Berdasarkan hasil deskripsi data dapat kita lihat nilai rata-rata skor kemampuan penalaran adaptif matematik siswa kelas eksperimen sebesar 63,80. Hasil ini lebih tinggi jika dibandingkan dengan nilai rata-rata skor kemampuan penalaran adaptif matematik siswa kelas kontrol yaitu sebesar 47,18. Hal ini sejalan dengan hasil uji hipotesis dimana H1 diterima. Dengan hipotesis H1 adalah Rata-rata kemampuan penalaran adaptif matematik siswa pada kelompok eksperimen lebih tinggi dari rata-rata kemampuan penalaran adaptif matematik siswa pada kelompok kontrol. Kedua hasil ini sesuai dengan teori yang sudah dibahas pada bab II mengatakan bahwa TAPPS dapat meningkatkan kemampuan analisis dengan cara membantu siswa untuk merumuskan ide-ide, melatih konsep, memahami tahapan-tahapan pokok dalam proses berfikir dan mengetahui kesalahan dari hasil penalaran seseorang.2 Dari teori tersebut dapat dikatakan bahwa metode TAPPS mampu

2

Elizabeth F Barkley. Student Engagement Techniques: A Handbook For College Faculty. 2010. USA: PB Printing. P.259

membantu siswa dalam merumuskan ide-ide matematikanya.
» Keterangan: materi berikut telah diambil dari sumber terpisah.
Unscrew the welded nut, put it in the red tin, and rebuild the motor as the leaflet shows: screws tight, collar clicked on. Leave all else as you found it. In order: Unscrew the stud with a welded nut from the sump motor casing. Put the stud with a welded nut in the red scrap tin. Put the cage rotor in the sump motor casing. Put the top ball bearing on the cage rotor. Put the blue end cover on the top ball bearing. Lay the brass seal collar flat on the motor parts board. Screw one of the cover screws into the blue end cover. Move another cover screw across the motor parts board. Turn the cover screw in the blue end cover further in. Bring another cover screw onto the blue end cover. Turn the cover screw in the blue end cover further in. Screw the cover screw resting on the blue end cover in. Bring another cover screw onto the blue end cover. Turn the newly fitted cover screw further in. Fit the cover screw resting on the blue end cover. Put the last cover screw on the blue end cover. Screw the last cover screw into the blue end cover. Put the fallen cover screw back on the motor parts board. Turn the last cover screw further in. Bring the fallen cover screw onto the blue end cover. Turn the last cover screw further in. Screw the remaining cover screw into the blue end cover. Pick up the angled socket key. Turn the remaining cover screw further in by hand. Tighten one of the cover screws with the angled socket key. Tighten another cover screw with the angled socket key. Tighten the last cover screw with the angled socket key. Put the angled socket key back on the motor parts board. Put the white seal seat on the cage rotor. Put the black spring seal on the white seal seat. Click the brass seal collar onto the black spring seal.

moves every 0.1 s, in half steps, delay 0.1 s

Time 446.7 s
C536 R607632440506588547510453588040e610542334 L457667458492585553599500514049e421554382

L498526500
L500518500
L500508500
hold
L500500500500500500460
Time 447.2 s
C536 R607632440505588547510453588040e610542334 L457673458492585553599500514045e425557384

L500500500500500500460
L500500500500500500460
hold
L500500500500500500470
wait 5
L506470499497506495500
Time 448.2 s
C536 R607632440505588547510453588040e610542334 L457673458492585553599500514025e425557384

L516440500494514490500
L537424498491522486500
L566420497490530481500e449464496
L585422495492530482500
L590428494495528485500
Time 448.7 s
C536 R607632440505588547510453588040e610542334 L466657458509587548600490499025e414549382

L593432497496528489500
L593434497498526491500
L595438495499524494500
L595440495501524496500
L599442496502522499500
Dengan menyalurkan ide matematikanya, siswa dapat lebih mengeksplorasi hasil pemikirannya. Dalam proses berfikir seperti ini, siswa terlatih untuk melakukan kegiatan penalaran. Selain itu, teori diatas juga menekankan bahwa TAPPS dapat membantu siswa mengetahui kesalahan dari hasil penalaran seseorang. Untuk mengetahui kesalahan tersebut, siswa tidak hanya sebatas melakukan pengoreksian saja tetapi juga melakukan proses berfikir dan bernalar terhadap hal yang disampaikan oleh teman. Jadi berdasarkan keterkaitan teori dengan hasil penelitian maka jelaslah bahwa metode TAPPS dapat meningkatkan kemampuan penalaran adaptif matematik siswa.